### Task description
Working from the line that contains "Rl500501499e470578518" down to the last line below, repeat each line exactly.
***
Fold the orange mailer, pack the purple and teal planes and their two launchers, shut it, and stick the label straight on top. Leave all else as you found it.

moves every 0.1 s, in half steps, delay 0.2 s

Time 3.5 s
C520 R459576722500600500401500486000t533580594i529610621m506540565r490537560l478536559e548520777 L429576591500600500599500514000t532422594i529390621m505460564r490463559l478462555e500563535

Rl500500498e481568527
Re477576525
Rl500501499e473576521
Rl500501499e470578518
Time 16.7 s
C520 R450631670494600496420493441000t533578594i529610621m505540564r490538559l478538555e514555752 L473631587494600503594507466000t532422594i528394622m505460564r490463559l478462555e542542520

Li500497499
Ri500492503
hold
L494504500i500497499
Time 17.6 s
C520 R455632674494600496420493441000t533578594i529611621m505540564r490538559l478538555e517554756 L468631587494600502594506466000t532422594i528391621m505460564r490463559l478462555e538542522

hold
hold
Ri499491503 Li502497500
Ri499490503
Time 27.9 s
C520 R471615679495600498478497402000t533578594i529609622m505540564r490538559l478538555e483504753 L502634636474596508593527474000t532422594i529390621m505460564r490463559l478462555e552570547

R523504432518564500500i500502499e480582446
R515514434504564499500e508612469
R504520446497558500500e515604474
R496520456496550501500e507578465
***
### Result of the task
Rl500501499e470578518
Time 16.7 s
C520 R450631670494600496420493441000t533578594i529610621m505540564r490538559l478538555e514555752 L473631587494600503594507466000t532422594i528394622m505460564r490463559l478462555e542542520

Li500497499
Ri500492503
hold
L494504500i500497499
Time 17.6 s
C520 R455632674494600496420493441000t533578594i529611621m505540564r490538559l478538555e517554756 L468631587494600502594506466000t532422594i528391621m505460564r490463559l478462555e538542522

hold
hold
Ri499491503 Li502497500
Ri499490503
Time 27.9 s
C520 R471615679495600498478497402000t533578594i529609622m505540564r490538559l478538555e483504753 L502634636474596508593527474000t532422594i529390621m505460564r490463559l478462555e552570547

R523504432518564500500i500502499e480582446
R515514434504564499500e508612469
R504520446497558500500e515604474
R496520456496550501500e507578465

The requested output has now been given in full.